Dunford talked about a “full range of options” without giving any detail, as he did not elaborate on sending American ground troops to Syria and Iraq in the fight against ISIL, al-Qaeda and similar terrorist groups. But he mentioned the problems of picking up ground partners for the operation. “Trump, who will make the ultimate decision, will be informed on the complexities in the region, including the multiple Kurdish groups on the ground and regional powers, including Iran and Russia,” Dunford said.
This is the first time after a few years that a ranking U.S. official has acknowledged that there were “multiple” Kurdish groups, not just the Democratic Union Party (PYD) in Syria, which Washington’s NATO ally Ankara objects to on the basis that the PYD is the Syrian branch of the outlawed Kurdistan Workers’ Party (PKK). The PKK, which has also been designated as a terrorist organization by the U.S., launched an armed campaign in 1984 against Turkey with the aim of an independent Kurdish state carved out of four neighboring countries, namely Turkey, Iran, Iraq and Syria. Some 40,000 have been killed in the conflict.

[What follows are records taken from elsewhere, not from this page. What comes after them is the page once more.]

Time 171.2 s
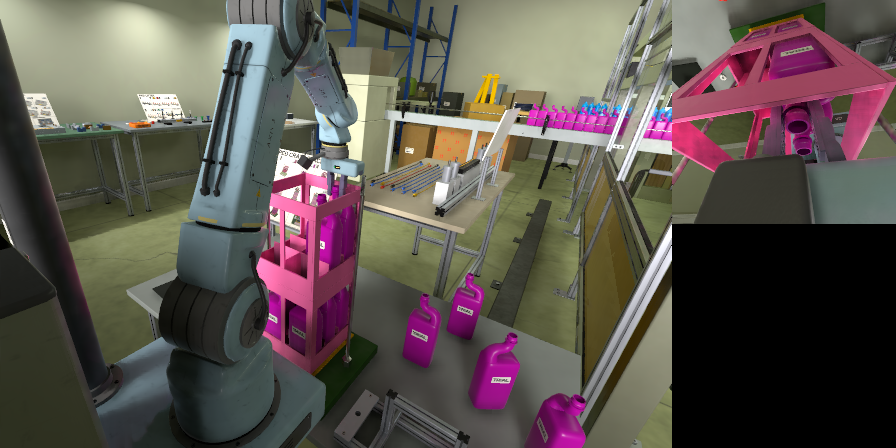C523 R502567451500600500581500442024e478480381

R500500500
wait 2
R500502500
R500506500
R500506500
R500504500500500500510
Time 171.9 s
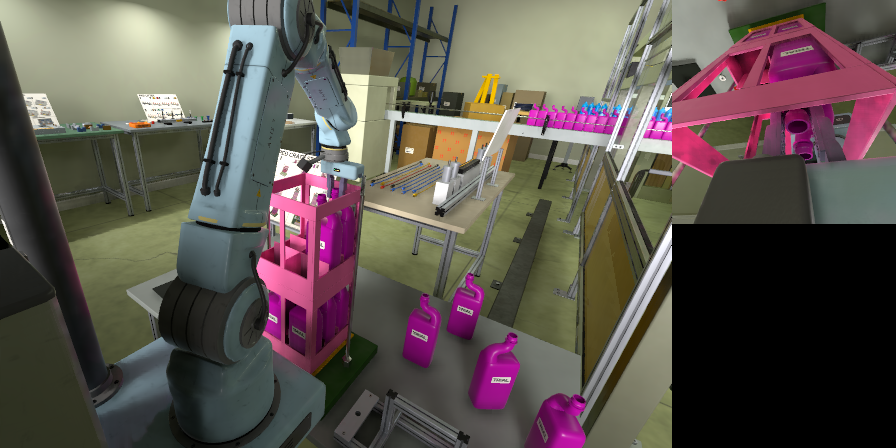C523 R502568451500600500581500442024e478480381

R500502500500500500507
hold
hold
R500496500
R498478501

Despite Turkish President Tayyip Erdoğan’s objections and suggestions to fight together, former U.S. President Barack Obama picked the PYD and its armed wing, the People’s Protection Units (YPG), as the ground partner for the U.S. Central Command (CENTCOM) against ISIL in Syria. Turkish Prime Minister Binali Yıldırım told reporters recently that he had told Vice President Mike Pence during their meeting in Munich on Feb. 18 that the Turkish aim in backing the Free Syria Army (FSA) in the Euphrates Shield operation, which resulted in taking back key towns like Jarablus and al-Bab from ISIL hands, was to give them back to a new Syrian administration, but that the PYD/PKK instead aimed at establishing “cantons,” or confederative Kurdish entities, on them. To make the problem more complicated, before a Kurdish conference in Moscow on Feb. 15, a Russian suggestion for a “new Syria” constitution was publicized which included certain autonomies for Kurds.
On the other hand, Trump’s call to keep going with the PYD as a ground partner is likely to cause NATO member Turkey to refrain from close cooperation along its 910-kilometer border with Syria.
“What we don’t want to do is bring him [Trump] options that solve one problem only to create a second problem,” Dunford said in his Brookings remarks.
That is among the issues to be discussed with Massoud Barzani, the president of Iraq’s Kurdistan Regional Government (KRG), during his discussions in Turkey with President Erdoğan and PM Yıldırım. Ankara and Arbil have good relations that also involve the transport of oil to European markets over Turkey. Barzani’s Kurdistan Democratic Party (KDP), a traditionalist Kurdish movement and the PKK are staunch rivals, even though the PKK has established its headquarters in the rough Kandil Mountains in Iraq on KRG territory. The PKK’s ambitions to have control over the Iraq’s Sinjar area and mountains disturbs Turkey, the KRG and the Iraqi government as well, since the PKK aim is to provide a continuity in the territories in which they are active in Iraq and Syria, along Turkish borders. Barzani played a key role in collaborating with the U.S. forces in toppling Saddam Hussein following the invasion of Iraq in 2003.
It seems that the Kurdish factor will have an important place in Trump’s call for suggestions from his military and diplomacy team – not only in the fight against ISIL, but also for the near future of Syria and the entire Middle East.